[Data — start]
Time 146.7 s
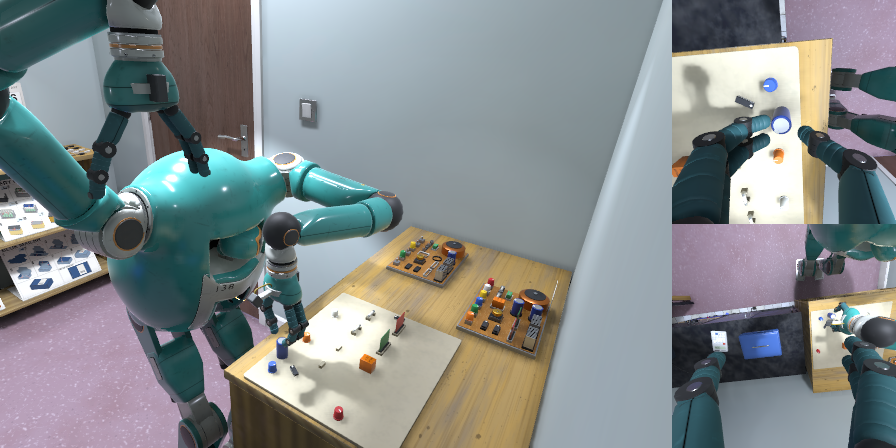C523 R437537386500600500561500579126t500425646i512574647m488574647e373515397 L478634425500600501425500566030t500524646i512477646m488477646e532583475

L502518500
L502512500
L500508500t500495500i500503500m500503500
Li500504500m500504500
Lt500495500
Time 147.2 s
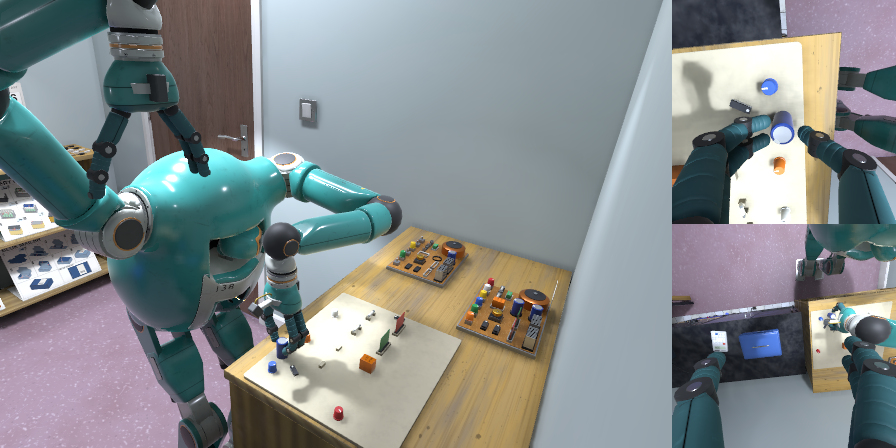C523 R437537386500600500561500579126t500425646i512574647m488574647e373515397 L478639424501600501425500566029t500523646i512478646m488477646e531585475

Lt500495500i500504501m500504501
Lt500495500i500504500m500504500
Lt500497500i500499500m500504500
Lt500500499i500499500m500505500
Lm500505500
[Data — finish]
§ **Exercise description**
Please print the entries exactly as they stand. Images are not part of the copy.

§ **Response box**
Time 146.7 s
C523 R437537386500600500561500579126t500425646i512574647m488574647e373515397 L478634425500600501425500566030t500524646i512477646m488477646e532583475

L502518500
L502512500
L500508500t500495500i500503500m500503500
Li500504500m500504500
Lt500495500
Time 147.2 s
C523 R437537386500600500561500579126t500425646i512574647m488574647e373515397 L478639424501600501425500566029t500523646i512478646m488477646e531585475

Lt500495500i500504501m500504501
Lt500495500i500504500m500504500
Lt500497500i500499500m500504500
Lt500500499i500499500m500505500
Lm500505500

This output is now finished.